До этого моя жизнь текла сама по себе, как река. Теперь мне захотелось придумать для неё какой-нибудь сюжет. И я стал куролесить и бузить... Уйти, убежать, раствориться, забыть, сбросить прошлое с плеч, как тяжёлый рюкзак!.. И никакого протеста -- одна лишь надежда на удачу после провала в первом акте! Вторая жизнь за счёт смены места проживания... Всё сложилось так, как должно было сложиться. И если у меня чего-то не получилось, то значит мне необходим был опыт разочарования.

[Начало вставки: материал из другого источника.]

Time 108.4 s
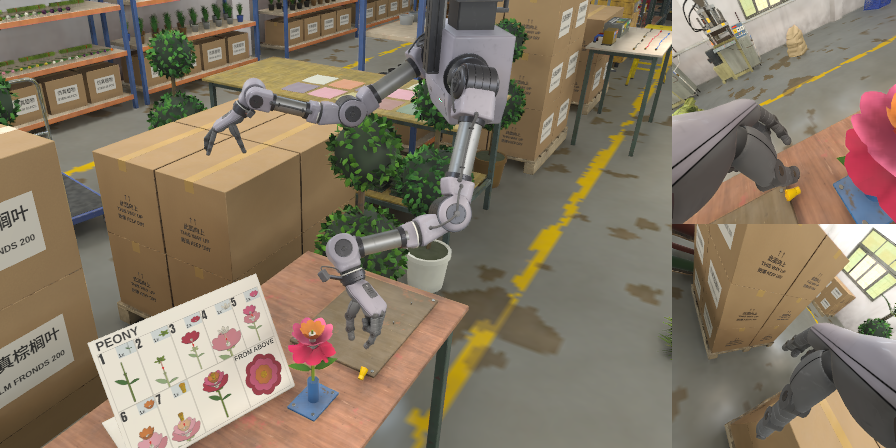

"Дзинь, дзинь!.." -- звенело в голове. Моя чистая душа стенала, ревела навзрыд, всхлипывала, как обиженный ребёнок, и обожжённые нервы выли сиренами, тысячекратно усиливая плач по неиспользованным возможностям и плохо прожитым дням. Этот какофонический концерт оглушал, испепелял моё сознание -- он был всепожирающим пожаром. "Кто ты? Кто ты? Кто ты?" -- со змеиным шипением доносилось со всех сторон. То была нечисть -- чертенята и ведьмаки с упырями. Они копошились вокруг меня, как головастики в лужах, мерзко отражая склизкими телами солнечные блики.

"Вспомни, что ты сделал за свою жизнь?" -- строго спрашивали с высоты херувимы. Но до них было не достать. Нечисть же липла к телу, кусала в опухшие губы и веки, мешая даже взглянуть наверх...

"Дайте мне хотя бы поднять голову!" -- хотел было взмолиться я. Но вся эта чёрная сволочь не позволяла и рта открыть -- тучами комарья вилась подле.

И тогда мне стало смешно. "Вы что, считаете, что так можно жить? -- закричал я, невзирая на то, что мошкара залетала мне в рот. -- Вы хотите убедить меня в том, что всё так и должно быть на самом деде? Вы хотите, чтобы я вам поверил?.. Да за кого вы меня принимаете?"

Я стал отплёвываться. Но никакого ответа не услышал. Людей рядом не было, а вся эта пищавшая мразь уж если чего и хотела, то только моей смерти -- её не стоило и спрашивать.

И тогда я понял, что жизнь моя вся прошла в окружении этой сволочи. Меня кусали, пили мою кровь, пинали ногами, а я почему-то ничего не замечал. Наоборот, выходило так, что я сам всем этим кровопийцам даже потворствовал. Меня лишали свободы и не давали жить -- просто откровенно сживали со света, -- а я искал причину жизненных неудач в себе, тем самым создавая моим врагам, коих я ошибочно считал друзьями, благоприятные условия для травли.

Как же так? Почему я не видел этого раньше? Ради чего занимался самоистязанием? Зачем помогал своим палачам? Может быть, потому, что сам был одним из них?.. И не меньше их был заинтересован в собственной смерти?..

Может быть, я был не прав, затеяв всё это отчаянное сопротивление? Может быть, стоило просто подчиниться гласу американского правосудия, позволить ему сделать из себя евнуха, калеку, хромающего на обе ноги, и жить после этого как все, боясь выделиться из толпы и успокаивая себя тем, что иного разумного выхода не было? Нет. Тогда бы я перестал быть человеком в собственных глазах, то есть человек бы во мне умер. Но что же тогда осталось бы в моей оболочке? Удивительно, но ведь многие живут, даже не задаваясь подобными вопросами.